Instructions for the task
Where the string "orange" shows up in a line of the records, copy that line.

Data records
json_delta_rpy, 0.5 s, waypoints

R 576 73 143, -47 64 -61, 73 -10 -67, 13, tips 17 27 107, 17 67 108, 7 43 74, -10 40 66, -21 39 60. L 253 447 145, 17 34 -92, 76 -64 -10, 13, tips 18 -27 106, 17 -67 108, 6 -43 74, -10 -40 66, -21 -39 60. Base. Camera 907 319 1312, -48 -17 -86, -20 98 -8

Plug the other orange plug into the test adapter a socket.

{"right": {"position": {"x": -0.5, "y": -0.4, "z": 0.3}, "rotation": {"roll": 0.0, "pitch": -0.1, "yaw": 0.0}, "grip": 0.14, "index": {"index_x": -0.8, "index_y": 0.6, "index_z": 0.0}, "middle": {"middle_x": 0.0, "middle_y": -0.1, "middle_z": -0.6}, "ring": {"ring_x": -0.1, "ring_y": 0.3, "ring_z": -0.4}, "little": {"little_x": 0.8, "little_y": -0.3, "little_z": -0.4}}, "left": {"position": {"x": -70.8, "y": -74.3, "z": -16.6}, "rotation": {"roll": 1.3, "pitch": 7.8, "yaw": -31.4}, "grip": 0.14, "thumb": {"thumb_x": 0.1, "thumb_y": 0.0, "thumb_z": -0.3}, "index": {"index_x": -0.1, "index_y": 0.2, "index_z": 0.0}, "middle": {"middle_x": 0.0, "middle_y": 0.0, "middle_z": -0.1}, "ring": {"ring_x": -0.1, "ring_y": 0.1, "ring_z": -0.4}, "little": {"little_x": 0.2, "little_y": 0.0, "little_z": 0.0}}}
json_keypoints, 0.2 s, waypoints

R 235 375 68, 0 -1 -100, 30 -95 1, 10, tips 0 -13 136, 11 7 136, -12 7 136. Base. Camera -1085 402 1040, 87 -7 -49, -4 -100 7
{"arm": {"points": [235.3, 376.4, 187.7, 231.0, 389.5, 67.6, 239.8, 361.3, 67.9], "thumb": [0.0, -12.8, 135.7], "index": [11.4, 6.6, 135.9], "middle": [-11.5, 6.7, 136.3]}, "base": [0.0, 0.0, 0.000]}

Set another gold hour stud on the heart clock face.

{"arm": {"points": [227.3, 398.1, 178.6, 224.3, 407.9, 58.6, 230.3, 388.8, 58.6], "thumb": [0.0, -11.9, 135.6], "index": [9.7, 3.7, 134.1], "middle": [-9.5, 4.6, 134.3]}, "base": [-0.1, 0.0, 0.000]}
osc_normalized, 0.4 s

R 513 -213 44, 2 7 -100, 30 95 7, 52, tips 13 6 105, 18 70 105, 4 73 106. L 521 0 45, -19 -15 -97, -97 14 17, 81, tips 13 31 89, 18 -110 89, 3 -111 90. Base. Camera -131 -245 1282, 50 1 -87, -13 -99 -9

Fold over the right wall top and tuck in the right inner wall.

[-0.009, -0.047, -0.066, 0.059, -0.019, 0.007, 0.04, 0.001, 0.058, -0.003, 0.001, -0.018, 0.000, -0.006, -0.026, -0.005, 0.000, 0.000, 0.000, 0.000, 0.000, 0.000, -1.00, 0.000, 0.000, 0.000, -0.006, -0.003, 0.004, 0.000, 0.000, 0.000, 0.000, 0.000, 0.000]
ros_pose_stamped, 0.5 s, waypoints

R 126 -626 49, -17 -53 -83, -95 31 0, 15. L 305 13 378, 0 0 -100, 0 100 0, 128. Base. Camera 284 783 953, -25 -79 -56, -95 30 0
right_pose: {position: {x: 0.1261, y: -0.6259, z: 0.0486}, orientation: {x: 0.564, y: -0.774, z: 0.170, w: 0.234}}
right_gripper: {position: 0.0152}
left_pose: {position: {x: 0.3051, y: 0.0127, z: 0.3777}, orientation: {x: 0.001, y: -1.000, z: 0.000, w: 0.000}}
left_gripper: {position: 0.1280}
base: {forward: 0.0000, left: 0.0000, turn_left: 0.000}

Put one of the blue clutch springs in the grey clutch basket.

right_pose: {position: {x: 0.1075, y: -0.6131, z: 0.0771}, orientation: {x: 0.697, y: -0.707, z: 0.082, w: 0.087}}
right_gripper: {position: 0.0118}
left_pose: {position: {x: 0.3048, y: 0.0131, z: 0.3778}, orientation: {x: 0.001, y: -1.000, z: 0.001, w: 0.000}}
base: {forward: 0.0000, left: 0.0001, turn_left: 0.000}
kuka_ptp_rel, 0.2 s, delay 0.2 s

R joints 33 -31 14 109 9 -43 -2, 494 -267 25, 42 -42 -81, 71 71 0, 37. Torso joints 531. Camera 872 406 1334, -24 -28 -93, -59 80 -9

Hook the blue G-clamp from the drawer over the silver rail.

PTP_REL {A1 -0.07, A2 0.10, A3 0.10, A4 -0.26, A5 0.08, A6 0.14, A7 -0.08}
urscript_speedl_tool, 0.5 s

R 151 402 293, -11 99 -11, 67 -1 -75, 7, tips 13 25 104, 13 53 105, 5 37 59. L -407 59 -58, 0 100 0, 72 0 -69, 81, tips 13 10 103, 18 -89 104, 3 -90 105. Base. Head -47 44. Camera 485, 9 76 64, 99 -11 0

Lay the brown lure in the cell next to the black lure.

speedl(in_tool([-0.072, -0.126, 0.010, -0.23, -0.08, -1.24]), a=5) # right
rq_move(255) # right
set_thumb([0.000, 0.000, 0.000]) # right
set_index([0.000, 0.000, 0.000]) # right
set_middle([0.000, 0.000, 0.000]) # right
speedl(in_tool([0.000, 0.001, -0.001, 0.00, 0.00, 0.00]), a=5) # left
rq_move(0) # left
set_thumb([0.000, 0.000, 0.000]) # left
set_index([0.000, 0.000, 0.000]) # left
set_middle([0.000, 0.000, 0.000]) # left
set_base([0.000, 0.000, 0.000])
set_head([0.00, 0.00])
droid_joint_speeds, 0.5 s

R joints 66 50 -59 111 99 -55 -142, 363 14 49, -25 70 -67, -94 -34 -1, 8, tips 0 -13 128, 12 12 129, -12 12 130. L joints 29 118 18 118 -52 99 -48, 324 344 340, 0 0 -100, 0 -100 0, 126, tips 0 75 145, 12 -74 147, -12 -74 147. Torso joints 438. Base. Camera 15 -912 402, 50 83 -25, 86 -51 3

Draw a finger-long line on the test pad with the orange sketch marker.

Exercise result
Plug the other orange plug into the test adapter a socket.
Draw a finger-long line on the test pad with the orange sketch marker.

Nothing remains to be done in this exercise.